Does he worry that so publicly picking over the details of a young woman's tragic death, less than two years after it happened, might add to the grief of her father, Bob Geldof, or her family? "I've thought about this an awful lot," he replies, suddenly vulnerable. "I'm very aware of what Bob's been through and I hope that, if he does read it, he will feel it makes sense of something that otherwise didn't make sense."
Writing about other people's parenting inevitably shines a spotlight back on his own skills. "Maltreatment can be everyday," he agrees. "I went blundering into [parenting], just like everybody else. But as I have got older, I have become gradually more conscious of how awful it can be for them to be my children."
So what is life with James as a dad really like? He makes light of his grumpy moods and his MS.
When I look closely, I notice his walking gait is a little stiff, but nothing more. I wonder if his illness has had any impact on the quality of his nurturing of his children.
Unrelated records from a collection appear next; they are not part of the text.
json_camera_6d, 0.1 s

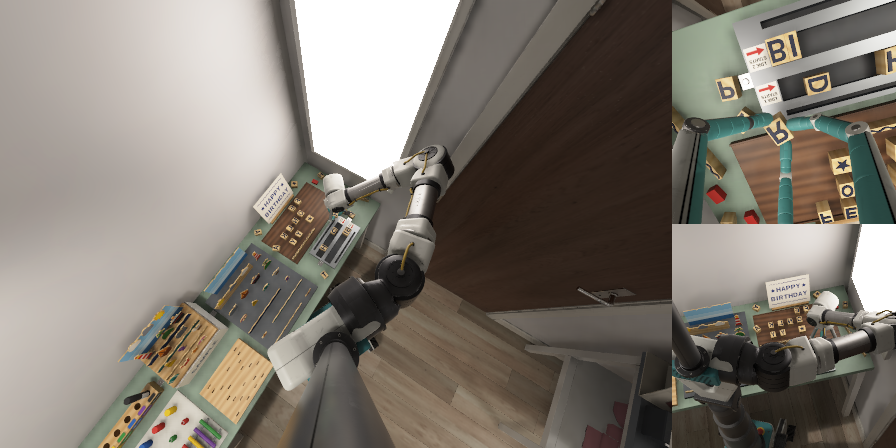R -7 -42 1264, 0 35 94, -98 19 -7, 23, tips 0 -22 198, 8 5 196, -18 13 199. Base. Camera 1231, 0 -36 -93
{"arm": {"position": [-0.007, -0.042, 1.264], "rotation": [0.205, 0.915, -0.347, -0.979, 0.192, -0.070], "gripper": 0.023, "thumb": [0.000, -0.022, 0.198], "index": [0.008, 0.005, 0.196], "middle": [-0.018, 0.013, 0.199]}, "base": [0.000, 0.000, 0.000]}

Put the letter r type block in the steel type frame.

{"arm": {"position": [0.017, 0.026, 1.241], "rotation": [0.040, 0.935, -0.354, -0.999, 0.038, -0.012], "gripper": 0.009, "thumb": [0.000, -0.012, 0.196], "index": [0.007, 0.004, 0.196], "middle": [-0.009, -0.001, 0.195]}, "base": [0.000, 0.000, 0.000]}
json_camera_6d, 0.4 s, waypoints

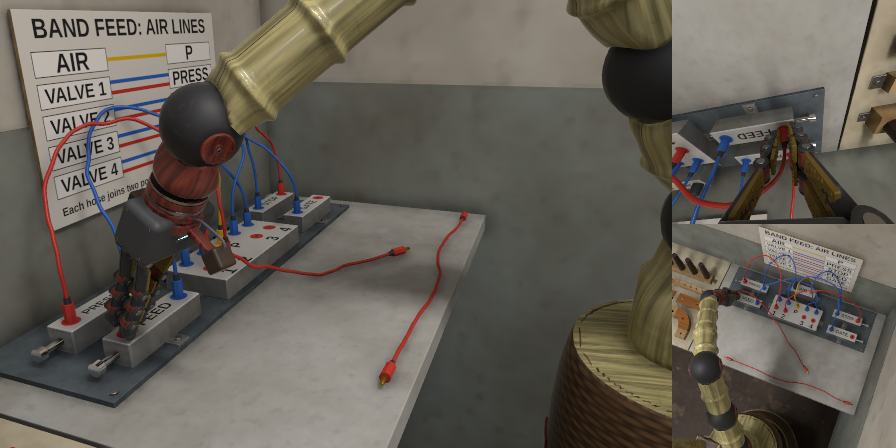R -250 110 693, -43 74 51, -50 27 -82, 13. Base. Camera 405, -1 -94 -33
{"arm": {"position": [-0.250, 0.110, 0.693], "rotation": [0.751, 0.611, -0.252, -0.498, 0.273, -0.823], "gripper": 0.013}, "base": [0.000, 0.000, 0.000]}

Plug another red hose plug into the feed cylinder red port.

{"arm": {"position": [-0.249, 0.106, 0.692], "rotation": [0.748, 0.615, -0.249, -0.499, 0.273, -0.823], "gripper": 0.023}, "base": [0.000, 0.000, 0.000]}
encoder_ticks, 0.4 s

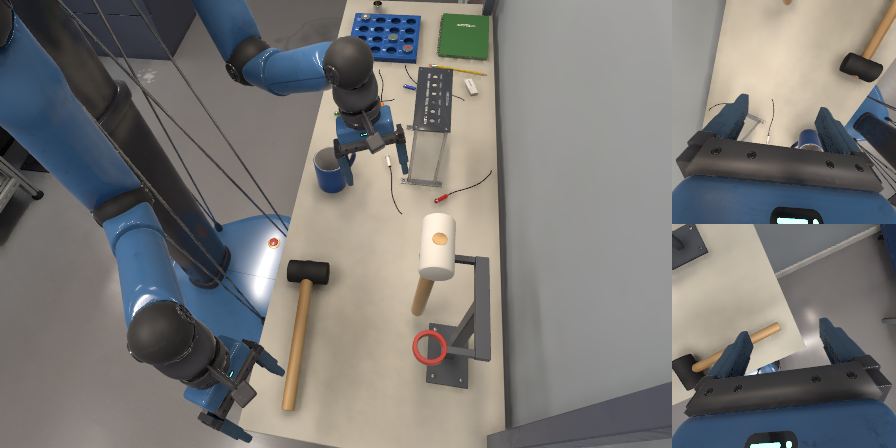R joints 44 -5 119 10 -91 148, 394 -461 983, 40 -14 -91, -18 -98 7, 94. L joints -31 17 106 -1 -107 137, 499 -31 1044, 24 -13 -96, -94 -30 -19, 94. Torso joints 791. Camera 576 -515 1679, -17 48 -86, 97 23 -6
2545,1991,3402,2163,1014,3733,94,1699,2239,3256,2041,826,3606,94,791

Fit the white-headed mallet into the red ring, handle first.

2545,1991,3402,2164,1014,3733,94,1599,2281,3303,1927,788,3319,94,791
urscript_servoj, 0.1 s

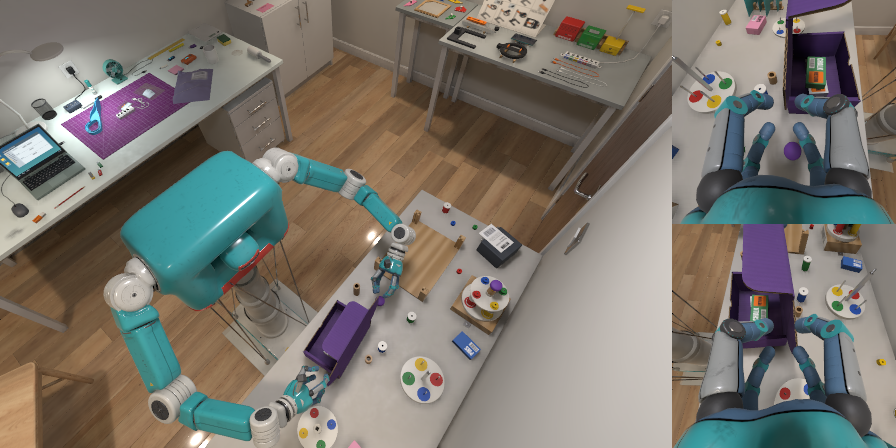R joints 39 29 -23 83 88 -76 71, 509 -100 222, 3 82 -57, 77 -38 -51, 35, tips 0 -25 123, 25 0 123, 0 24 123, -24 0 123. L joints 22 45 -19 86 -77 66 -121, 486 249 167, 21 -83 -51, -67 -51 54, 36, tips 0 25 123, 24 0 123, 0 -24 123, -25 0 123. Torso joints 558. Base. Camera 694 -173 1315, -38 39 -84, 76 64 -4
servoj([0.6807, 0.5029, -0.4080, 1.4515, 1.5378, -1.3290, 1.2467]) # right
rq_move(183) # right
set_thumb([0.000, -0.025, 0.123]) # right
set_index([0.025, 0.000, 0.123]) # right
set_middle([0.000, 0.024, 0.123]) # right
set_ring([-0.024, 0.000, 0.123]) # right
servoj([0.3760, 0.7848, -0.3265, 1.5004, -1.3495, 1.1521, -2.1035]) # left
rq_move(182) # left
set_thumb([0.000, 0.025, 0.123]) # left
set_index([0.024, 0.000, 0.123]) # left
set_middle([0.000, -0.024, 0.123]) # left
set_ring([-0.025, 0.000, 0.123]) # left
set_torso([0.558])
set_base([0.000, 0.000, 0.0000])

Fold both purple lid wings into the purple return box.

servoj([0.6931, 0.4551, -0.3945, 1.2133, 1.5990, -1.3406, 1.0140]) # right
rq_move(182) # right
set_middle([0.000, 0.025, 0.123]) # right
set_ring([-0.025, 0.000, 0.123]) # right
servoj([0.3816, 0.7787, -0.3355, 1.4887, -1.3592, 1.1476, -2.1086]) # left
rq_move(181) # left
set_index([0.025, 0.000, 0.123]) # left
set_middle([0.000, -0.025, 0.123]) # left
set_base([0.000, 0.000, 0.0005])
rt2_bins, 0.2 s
"A minimal effect on my daughter - the only thing is the tiredness. Sometimes I'm perhaps a bit more irritable because I'm tired. It's a sadness, but I would say from their point of view, it is very insignificant. What really matters to a child is whether someone is tuned in to you. It's all about love."
At last, an optimistic note. Even if it is all down to parents, James is acknowledging, we do have the potential to get it right.
Not in Your Genes: The Real Reasons Children Are Like Their Parents by Oliver James (Vermilion, £20).